Seattle-based startup Potato has secured $4.5 million in seed funding to advance its AI and robotics platform for automated scientific experimentation. The funding round was led by Draper Associates, with participation from Dolby Family Ventures, Boost VC, Ensemble VC, Silicon Badia, Alumni Ventures, Defined, and The FounderVC, as well as strategic angel investors Michael Liou and Geoff Entress. Potato previously raised $1 million in a pre-seed round in October 2024.
Founded in 2023 by neuroscientist Nick Edwards and technologist Ryan Kosai, Potato is developing AI-powered "agentic scientists" to automate discovery workflows across biotech and materials science. The company's name is a reference to the potato battery experiment, symbolizing the construction of complex tools from simple foundations. Potato's platform functions as an AI research assistant that helps scientists generate hypotheses, create optimized protocols, aid in writing papers, and offer critiques of journal articles. The company collaborates with research institutions like Caltech and Harvard.

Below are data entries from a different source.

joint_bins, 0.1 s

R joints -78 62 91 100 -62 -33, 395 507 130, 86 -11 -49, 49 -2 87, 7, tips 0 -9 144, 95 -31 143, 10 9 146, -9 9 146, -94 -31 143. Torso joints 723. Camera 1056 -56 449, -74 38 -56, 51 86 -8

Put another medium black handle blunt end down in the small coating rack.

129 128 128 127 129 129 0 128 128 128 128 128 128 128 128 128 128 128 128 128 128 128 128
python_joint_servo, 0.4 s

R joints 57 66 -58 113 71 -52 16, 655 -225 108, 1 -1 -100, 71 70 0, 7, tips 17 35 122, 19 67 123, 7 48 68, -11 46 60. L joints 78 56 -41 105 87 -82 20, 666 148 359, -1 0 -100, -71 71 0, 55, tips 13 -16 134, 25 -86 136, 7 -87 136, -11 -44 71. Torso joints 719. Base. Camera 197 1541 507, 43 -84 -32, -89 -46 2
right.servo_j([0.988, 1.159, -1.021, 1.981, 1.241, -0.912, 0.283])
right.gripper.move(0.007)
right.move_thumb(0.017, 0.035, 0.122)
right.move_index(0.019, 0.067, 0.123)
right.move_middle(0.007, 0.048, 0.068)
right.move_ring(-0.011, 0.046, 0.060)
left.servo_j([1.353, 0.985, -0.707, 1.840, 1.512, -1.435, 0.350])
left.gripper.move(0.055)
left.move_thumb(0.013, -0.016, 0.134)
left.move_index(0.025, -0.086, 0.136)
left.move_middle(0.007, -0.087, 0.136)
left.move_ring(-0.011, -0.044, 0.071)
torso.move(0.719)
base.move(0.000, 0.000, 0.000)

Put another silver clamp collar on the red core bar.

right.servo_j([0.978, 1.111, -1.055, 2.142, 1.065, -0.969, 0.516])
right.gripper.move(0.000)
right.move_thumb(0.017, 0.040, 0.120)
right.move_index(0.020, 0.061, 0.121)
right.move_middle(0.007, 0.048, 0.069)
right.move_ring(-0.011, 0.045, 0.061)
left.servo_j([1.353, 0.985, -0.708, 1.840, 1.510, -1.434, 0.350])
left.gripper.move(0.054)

Potato is now moving beyond computational support to develop technology for performing actual experiments, starting with computational research and moving toward robotics capable of laboratory bench work. The company is collaborating with Ginkgo Automation on the development of automated experiments. Potato's long-term vision is "fully closed-loop, autonomous science," which, according to CEO Nick Edwards, will make scientific discovery faster and cheaper.
Potato's current platform uses chat-based, generative AI tools built from large language models (LLMs) that are refined using retrieval-augmented generation (RAG). RAG improves the accuracy of results by incorporating scientific literature, including publications from Wiley, an academic publishing powerhouse with which Potato has a partnership. Features of the platform include protocol generation and editing using open-access methods; automated review of uploaded papers, including methods, controls, and follow-ups; biology Q&A with cited, literature-grounded answers; text-to-diagram workflow visualization; structured data extraction via API; and pre-structured outputs for search, clustering, and classification tasks.
Potato aims to address critical challenges in the scientific community, including an overwhelming amount of published research, high research costs, and the inability to reproduce scientific results. The company's AI agents orchestrate scientific workflows and use tools to execute computational and wet lab experiments. By automating scientific literature reviews for generating novel hypotheses, Potato hopes to expedite the pace of discovery at a fraction of the cost, potentially leading to life-saving medical breakthroughs.
The streamlining of research through human-AI collaboration comes at a time when academic and grant-funded research has been affected by potential cuts in government support for science. According to Edwards, there is a real need to speed up research to enable discoveries. Tim Draper, Founder and Managing Director at Draper Associates, believes that the opportunity to accelerate science and enable runaway knowledge production is bigger than the Internet.